Ist es eine Strafe für die Kinder, wenn man sie in den Sommerferien in die Schule schickt? Während die anderen Kinder ausschlafen, ins Freibad gehen oder vor einer Spielkonsole sitzen, drücken 42 Schüler in den letzten zwei Wochen der Sommerferien die Schulbank. Die Gemeinschaftsschule in Korb bietet für ihre Schüler ein Projekt namens „Lernbrücke“ an. In diesen zwei Wochen können sich die Schüler auf den Einstieg in das neue Schuljahr vorbereiten, versäumten Stoff nachholen, das bereits Gelernte wiederholen und Mitschüler treffen.

Das Projekt „Lernbrücke“ richtet sich an Schüler von der vierten bis zur neunten Klasse und findet werktags von 8 Uhr bis 11.20 Uhr statt. Für diese zwei Wochen haben die Schüler einen Stundenplan, der zum Beispiel die Fächer Deutsch, Mathematik und Sport beinhaltet. „Das Sportprogramm bieten wir als Alternative zum Lernen an“, sagt Jochen Binder, Rektor der Gemeinschaftsschule Korb.

„Andere Schüler sollten das auch machen“, sagt Benedikt Agner

Im normalen Schulalltag befinden sich in der Regel 650 Schüler im Schulgebäude. In den letzten zwei Wochen der Sommerferien sind es 42 Schüler. Die Schüler der Lernbrücke stehen dem Projekt der Keplerschule positiv gegenüber, denn hier können sie ihre Schulkameraden und Freunde treffen.
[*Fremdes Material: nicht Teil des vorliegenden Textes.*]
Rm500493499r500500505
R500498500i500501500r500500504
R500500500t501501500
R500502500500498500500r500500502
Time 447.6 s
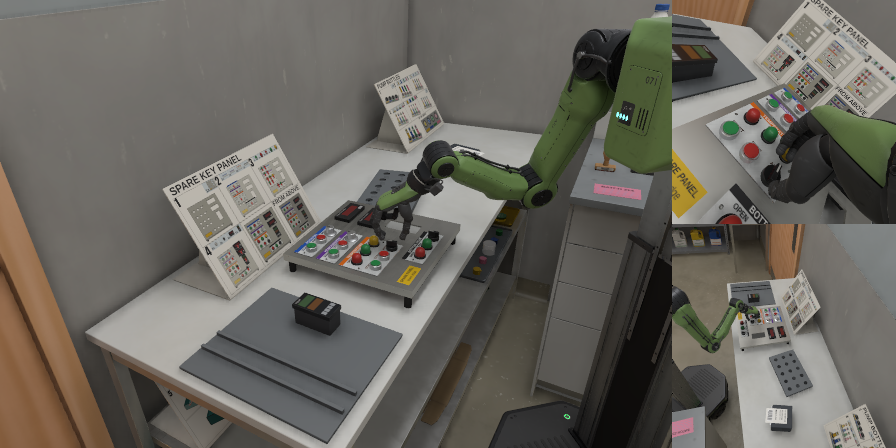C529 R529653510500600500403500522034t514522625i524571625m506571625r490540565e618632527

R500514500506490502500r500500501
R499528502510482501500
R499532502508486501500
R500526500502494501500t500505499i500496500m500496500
Viele Schüler besuchen freiwillig die Sommerschule, wie Benedikt Agner, der nach den Ferien die achte Klasse besuchen wird. „Ich finde die Schule in den Ferien gut, denn ich hab morgens nie was zu tun“, sagt er. Vincent Schmider, der ebenfalls im kommenden Schuljahr die achte Klasse besuchen wird, war anfangs von der Idee der Eltern nicht überzeugt. Er erfuhr am letzten Schultag, dass sich seine Sommerferien um zwei Wochen verkürzen würden. „Am Anfang hatte ich gar keinen Bock drauf“, sagt Vincent Schmider, „doch jetzt bin ich froh, dass ich dabei bin.“

In kleinen Gruppen lernt es sich besser

Bei manchem Schüler war es sogar so, dass sie ihre Eltern gefragt haben, ob sie in den Ferien in die Schule gehen dürfen. Die Schüler sind so begeistert von der Lernbrücke, dass sie es anderen Schülern für das kommende Jahr empfehlen. „Andere Schüler sollten das auch nächstes Jahr machen“, sagt Benedikt Agner.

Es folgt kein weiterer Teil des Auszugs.